FIG. 5 is a schematic view of a magnet ring for a rotor angle sensor.

FIG. 6 is a schematic view of a magnet ring for a pulsar sensor.

FIG. 7 is a schematic diagram of a magnet ring for a pulser sensor according to a modification.

FIG. 8 is a perspective view showing an arrangement of a crank angle sensor and a pulser sensor.

FIG. 9 is a perspective view showing a modification of the arrangement of the crank angle sensor and the pulser sensor.

FIG. 10 is a sectional view showing an example of mounting a sensor case.

FIG. 11 is a side view of a main part of a rotor yoke of the outer rotor.

FIG. 12 is a block diagram of a control system of the starter / generator.

FIG. 13 is a diagram showing a magnetic flux density distribution when the starter / generator functions as a starter.

FIG. 14 is a diagram showing a magnetic flux density distribution when the starter / generator functions as a generator.

FIG. 15 is a cross-sectional view of a starter / generator according to a second embodiment.

FIG. 16 is a view of a stator portion of a starter / generator according to a second embodiment as viewed from an engine side.

FIG. 17 is a cross-sectional view of a main part of a stator showing a manner of mounting the rotor angle sensor.

FIG. 18 is a connection diagram of a sensor.

FIG. 19 is a cross-sectional view of a starter / generator according to a conventional apparatus.

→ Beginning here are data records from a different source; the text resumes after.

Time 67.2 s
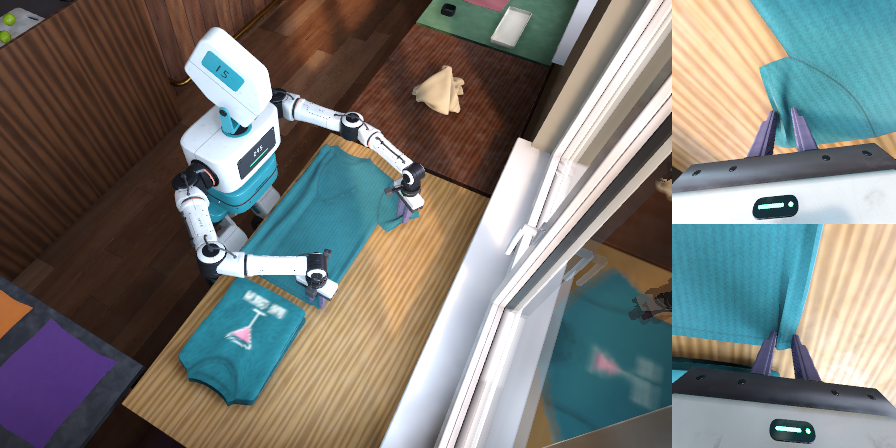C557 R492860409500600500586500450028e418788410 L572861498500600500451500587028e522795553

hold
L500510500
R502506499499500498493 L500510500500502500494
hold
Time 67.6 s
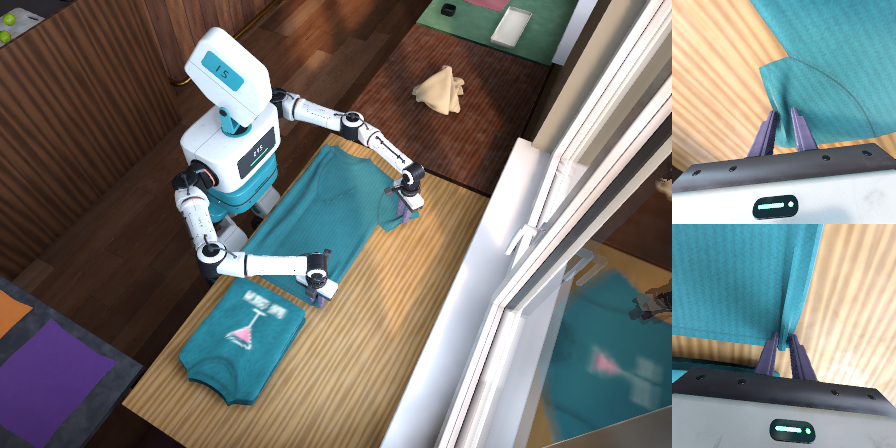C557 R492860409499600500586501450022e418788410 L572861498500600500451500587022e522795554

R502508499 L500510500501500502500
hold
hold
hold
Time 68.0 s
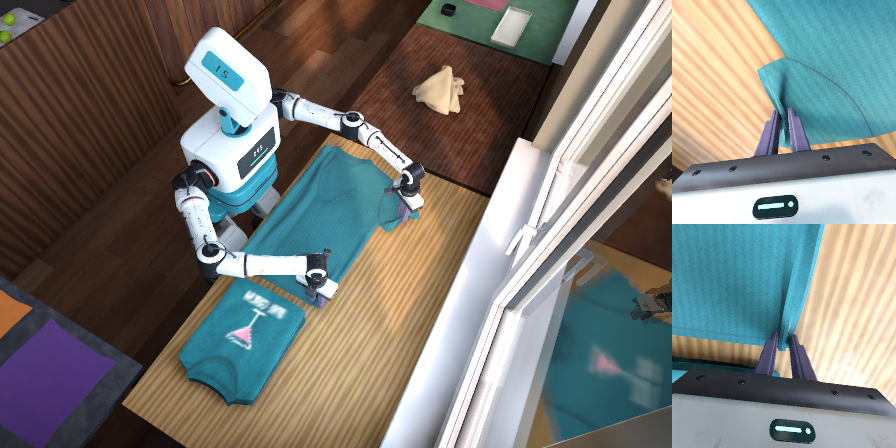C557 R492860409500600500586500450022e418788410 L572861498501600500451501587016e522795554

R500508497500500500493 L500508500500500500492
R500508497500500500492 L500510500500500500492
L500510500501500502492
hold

FIG. 20 is a view of a stator portion of a starter / generator according to the related art, as viewed from an end of a crankshaft shaft.

[Explanation of symbols]

DESCRIPTION OF SYMBOLS 1 ... Starter combined generator, 2 ... Swing unit, 28 ... Sensor case, 29 ... Rotor angle sensor, 30 ... Pulser sensor, 31 ... Substrate, 32 ... Wire harness, 33 ... Magnet ring, 50 ... Stator, 60 ... Outer rotor, 72 ... Sensor case, 73: bolt (fastening means), 201: crankshaft

──────────────────────────────────────────────────続 き Continued on the front page (51) Int.Cl. ⁷ Identification symbol FI Theme coat ゛ (Reference) H02K 7/18 H02K 7/18 B // G01B 7/30 101 G01B 7/30 101B G01D 5/245 G01D 5 / 245 X (72) Kuniaki Ikui 4-1-1 Chuo, Wako-shi, Saitama F-term in Honda R & D Co., Ltd. (Reference) 2F063 AA35 BA30 BD16 DA05 DD05 EA03 GA52 GA68 KA02 PA01 ZA01 2F077 CC02 CC08 NN04 NN17 NN24 PP12 PP14 QQ02 QQ11 VV01 VV21 3G019 HA02 HA09 HA13 5H607 BB02 CC07 DD03 FF22 HH01

Claims (7)

[Claims] 1. A starter / generator provided with a brushless rotating electric machine on a crankshaft portion of an engine, further comprising a rotor angle sensor for detecting a rotation angle of the rotating electric machine, wherein the rotor angle sensor is attached to a stator of the rotating electric machine. A starter / generator that is characterized in that: 2. The stator according to claim 1, wherein the rotor angle sensor is disposed on an engine side of the stator.
The starter / generator according to claim 1, wherein the generator is mounted by fastening means engaging from the opposite side of the engine. 3. A rotor connected to a crankshaft of an engine.
And a brushless starter / generator having a stator, comprising a pulser sensor for ignition trigger and a rotor angle sensor housed in a common sensor case on the stator and arranged close to each other. Starter dual-purpose generator. 4. The starter / generator according to claim 3, wherein in the crankshaft direction, the pulsar sensor is arranged closer to the engine, and the rotor angle sensor is arranged closer to the end of the crankshaft. 5. The generator according to claim 3, wherein the pulser sensor and the rotor angle sensor are arranged at regular intervals in the rotation direction of the crankshaft. 6. The rotor angle sensor includes a plurality of elements arranged in a row in the crankshaft rotation direction, and the pulsar sensor is located within a width of the rotor angle sensor including the plurality of elements within the crankshaft rotation direction width. The generator combined with a starter according to claim 3 or 4, wherein the generator is arranged. 7. The magnet insertion hole, wherein the rotor has a substantially cylindrical rotor yoke having an inner peripheral surface along an outer periphery of the stator, and a plurality of magnet insertion holes are arranged in a circumferential direction of the rotor yoke. The starter / generator according to claim 3, wherein a permanent magnet is inserted into the rotor yoke with a partial gap provided between the rotor yokes.